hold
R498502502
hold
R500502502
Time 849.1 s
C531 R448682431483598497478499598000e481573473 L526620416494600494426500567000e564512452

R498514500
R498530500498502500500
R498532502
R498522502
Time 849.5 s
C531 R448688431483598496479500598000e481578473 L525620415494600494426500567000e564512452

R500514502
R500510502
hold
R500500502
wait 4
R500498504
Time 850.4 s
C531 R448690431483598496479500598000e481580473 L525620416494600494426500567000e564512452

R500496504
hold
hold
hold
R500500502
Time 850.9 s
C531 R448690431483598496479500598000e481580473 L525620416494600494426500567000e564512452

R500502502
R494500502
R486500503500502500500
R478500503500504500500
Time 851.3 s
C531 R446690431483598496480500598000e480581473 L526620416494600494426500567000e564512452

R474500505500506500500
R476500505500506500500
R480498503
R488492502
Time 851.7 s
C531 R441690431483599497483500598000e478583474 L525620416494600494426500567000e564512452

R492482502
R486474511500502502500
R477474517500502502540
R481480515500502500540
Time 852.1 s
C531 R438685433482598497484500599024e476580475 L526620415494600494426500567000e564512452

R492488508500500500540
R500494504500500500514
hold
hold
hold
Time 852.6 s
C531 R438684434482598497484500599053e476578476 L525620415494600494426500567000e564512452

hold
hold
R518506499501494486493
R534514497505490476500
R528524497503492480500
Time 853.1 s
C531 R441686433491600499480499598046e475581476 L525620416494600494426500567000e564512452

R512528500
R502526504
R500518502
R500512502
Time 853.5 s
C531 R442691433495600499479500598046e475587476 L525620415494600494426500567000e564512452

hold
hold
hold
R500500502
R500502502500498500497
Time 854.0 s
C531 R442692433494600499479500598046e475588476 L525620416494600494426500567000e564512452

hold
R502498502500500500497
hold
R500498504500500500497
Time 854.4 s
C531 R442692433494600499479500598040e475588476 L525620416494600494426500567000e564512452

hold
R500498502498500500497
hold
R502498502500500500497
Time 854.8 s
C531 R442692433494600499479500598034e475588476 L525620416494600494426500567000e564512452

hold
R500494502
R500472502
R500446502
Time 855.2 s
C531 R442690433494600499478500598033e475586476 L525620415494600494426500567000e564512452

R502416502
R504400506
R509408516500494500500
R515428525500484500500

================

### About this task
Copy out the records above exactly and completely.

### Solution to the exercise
hold
R498502502
hold
R500502502
Time 849.1 s
C531 R448682431483598497478499598000e481573473 L526620416494600494426500567000e564512452

R498514500
R498530500498502500500
R498532502
R498522502
Time 849.5 s
C531 R448688431483598496479500598000e481578473 L525620415494600494426500567000e564512452

R500514502
R500510502
hold
R500500502
wait 4
R500498504
Time 850.4 s
C531 R448690431483598496479500598000e481580473 L525620416494600494426500567000e564512452

R500496504
hold
hold
hold
R500500502
Time 850.9 s
C531 R448690431483598496479500598000e481580473 L525620416494600494426500567000e564512452

R500502502
R494500502
R486500503500502500500
R478500503500504500500
Time 851.3 s
C531 R446690431483598496480500598000e480581473 L526620416494600494426500567000e564512452

R474500505500506500500
R476500505500506500500
R480498503
R488492502
Time 851.7 s
C531 R441690431483599497483500598000e478583474 L525620416494600494426500567000e564512452

R492482502
R486474511500502502500
R477474517500502502540
R481480515500502500540
Time 852.1 s
C531 R438685433482598497484500599024e476580475 L526620415494600494426500567000e564512452

R492488508500500500540
R500494504500500500514
hold
hold
hold
Time 852.6 s
C531 R438684434482598497484500599053e476578476 L525620415494600494426500567000e564512452

hold
hold
R518506499501494486493
R534514497505490476500
R528524497503492480500
Time 853.1 s
C531 R441686433491600499480499598046e475581476 L525620416494600494426500567000e564512452

R512528500
R502526504
R500518502
R500512502
Time 853.5 s
C531 R442691433495600499479500598046e475587476 L525620415494600494426500567000e564512452

hold
hold
hold
R500500502
R500502502500498500497
Time 854.0 s
C531 R442692433494600499479500598046e475588476 L525620416494600494426500567000e564512452

hold
R502498502500500500497
hold
R500498504500500500497
Time 854.4 s
C531 R442692433494600499479500598040e475588476 L525620416494600494426500567000e564512452

hold
R500498502498500500497
hold
R502498502500500500497
Time 854.8 s
C531 R442692433494600499479500598034e475588476 L525620416494600494426500567000e564512452

hold
R500494502
R500472502
R500446502
Time 855.2 s
C531 R442690433494600499478500598033e475586476 L525620415494600494426500567000e564512452

R502416502
R504400506
R509408516500494500500
R515428525500484500500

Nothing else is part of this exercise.